Keempat pelancong itu pun bersedia menerima tantangan Mbu`i
Bungale. Si pemimpin pelancong segera membaca mantradan mengeluarkan seluruh
kemampuannya.
“Wei mata air Kami! Meluas dan membesarlah,” demikian bunyi
mantranya.
Berkali-kali pemimpin pelancong itu membaca mantranya, namun
tak sedikit pun menunjukkan adanya tanda-tanda mata air itu akan meluas dan
membesar. Melihat pemimpin mereka sudah mulai kehabisan tenaga, tiga anak buah
pelancong tersebut segera membantu. Meski mereka telah menyatukan kekuatan dan
kesaktian, namun mata air Tupalo tidak berubah sedikit pun. Lama-kelamaan
keempat pelancong pun tersebut kehabisan tenaga. Melihat mereka kelelahan dan
bercucuran keringat, Mbu`i Bungale kembali tersenyum.
“Hai, kenapa kalian berhenti! Tunjukkanlah kepada kami bahwa
mata air itu milik kalian! Atau jangan-jangan kalian sudah menyerah!” seru
Mbu`i Bungale.
“Diam kau, hai perempuan cerewet! Jangan hanya pandai
bicara!” sergah pemimpin pelancong itu balik menantang Mbu`i Bungale. “Jika
kamu pemilik mata air ini, buktikan pula kepada kami!”
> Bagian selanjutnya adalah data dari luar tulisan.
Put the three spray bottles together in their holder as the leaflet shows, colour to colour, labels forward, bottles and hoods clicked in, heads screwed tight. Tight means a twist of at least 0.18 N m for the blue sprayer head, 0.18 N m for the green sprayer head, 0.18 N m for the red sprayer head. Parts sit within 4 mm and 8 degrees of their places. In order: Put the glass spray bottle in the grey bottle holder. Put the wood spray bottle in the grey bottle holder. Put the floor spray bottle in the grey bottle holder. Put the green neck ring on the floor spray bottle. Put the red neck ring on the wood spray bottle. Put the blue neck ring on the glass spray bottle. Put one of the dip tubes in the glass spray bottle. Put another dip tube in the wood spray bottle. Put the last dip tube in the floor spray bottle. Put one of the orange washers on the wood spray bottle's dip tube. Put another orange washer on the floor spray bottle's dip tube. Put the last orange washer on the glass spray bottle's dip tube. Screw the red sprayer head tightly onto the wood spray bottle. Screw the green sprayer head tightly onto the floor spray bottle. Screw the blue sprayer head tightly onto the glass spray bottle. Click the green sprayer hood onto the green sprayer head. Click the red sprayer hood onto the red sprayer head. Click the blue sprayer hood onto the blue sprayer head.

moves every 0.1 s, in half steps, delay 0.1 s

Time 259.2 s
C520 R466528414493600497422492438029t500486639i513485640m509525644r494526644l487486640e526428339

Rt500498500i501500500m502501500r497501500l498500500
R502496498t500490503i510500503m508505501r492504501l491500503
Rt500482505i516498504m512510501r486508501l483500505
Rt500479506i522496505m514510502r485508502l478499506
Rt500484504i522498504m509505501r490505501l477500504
“Baiklah, Tuan-Tuan! Ketahuilah bahwa Tuhan Maha Tahu mana
hambanya yang benar, permintaannya akan dikabulkan!” ujar jawab Mbu`i Bungale
dengan penuh keyakinan.
Usai berkata begitu, Mbu`i Bungale segera duduk bersila di
samping suaminya seraya bersedekap. Mulutnya pun komat-kamit membaca doa.
“Woyi, air kehidupan, mata air sakti, mata air yang memiliki
berkah. Melebar dan meluaslah wahai mata air para bidadari....
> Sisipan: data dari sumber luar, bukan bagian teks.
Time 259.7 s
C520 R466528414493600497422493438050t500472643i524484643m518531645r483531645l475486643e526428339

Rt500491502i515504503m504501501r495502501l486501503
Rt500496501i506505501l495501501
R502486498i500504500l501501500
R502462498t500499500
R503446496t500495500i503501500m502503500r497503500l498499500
membesarlah....!!!” demikian doa Mbu`i Bungale.
Usai berdoa, Mbu`i Bungale segera mengajak suaminya dan
memerintahkan keempat pelancong tersebut untuk naik ke atas pohon yang paling
tinggi, karena sebentar lagi kawasan itu akan tenggelam. Doa Mbu`i Bungale pun
dikabulkan. Beberapa saat kemudian, perut bumi tiba-tiba bergemuruh, tanah
bergetar dan menggelegar. Perlahan-lahan mata air Tupalo melebar dan meluas,
kemudian menyemburkan air yang sangat deras. Dalam waktu sekejap, tempat itu
tergenang air. Keempat pelancong tersebut takjub melihat keajaiban itu dari
atas pohon kapuk.
Semakin lama, genangan air itu semakin tinggi hingga hampir
mencapai tempat keempat pelancong yang berada di atas pohon kapuk itu. Mereka
pun berteriak-teriak ketakutan.
“Ampun Mbu`i Bungale! Kami mengaku salah. Engkaulah pemilik
tempat ini dan seisinya!” teriak pemimpin pelancong itu.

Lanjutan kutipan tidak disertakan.